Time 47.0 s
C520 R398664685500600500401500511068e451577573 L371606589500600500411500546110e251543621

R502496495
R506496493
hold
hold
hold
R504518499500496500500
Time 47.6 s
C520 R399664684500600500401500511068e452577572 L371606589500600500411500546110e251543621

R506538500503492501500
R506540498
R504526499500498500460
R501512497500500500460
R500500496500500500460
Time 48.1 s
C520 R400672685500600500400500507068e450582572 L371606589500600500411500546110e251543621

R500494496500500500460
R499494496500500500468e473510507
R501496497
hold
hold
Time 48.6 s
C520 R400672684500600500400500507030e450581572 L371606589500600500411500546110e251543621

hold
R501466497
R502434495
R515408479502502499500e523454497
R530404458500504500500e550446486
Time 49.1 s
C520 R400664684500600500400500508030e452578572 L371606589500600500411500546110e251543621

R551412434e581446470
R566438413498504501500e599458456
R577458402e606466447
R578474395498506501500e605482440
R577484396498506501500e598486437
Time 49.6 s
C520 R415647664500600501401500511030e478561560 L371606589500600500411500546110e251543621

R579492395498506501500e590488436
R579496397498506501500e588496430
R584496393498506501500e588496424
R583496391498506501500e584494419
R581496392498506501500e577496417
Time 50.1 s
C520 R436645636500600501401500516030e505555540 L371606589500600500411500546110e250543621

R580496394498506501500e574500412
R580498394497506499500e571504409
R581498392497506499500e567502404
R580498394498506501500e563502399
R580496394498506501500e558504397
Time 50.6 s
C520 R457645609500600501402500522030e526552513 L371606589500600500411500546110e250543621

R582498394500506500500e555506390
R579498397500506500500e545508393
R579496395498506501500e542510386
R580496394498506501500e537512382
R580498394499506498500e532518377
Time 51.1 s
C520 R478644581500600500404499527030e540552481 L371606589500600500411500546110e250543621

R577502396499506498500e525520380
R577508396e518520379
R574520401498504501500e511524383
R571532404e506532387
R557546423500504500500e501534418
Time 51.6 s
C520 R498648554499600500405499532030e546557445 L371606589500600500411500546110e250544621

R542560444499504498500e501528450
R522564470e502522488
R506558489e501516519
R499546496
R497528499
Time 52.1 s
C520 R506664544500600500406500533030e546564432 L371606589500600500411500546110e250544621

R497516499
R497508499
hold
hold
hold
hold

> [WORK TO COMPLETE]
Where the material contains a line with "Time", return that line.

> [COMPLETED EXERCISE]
Time 47.0 s
Time 47.6 s
Time 48.1 s
Time 48.6 s
Time 49.1 s
Time 49.6 s
Time 50.1 s
Time 50.6 s
Time 51.1 s
Time 51.6 s
Time 52.1 s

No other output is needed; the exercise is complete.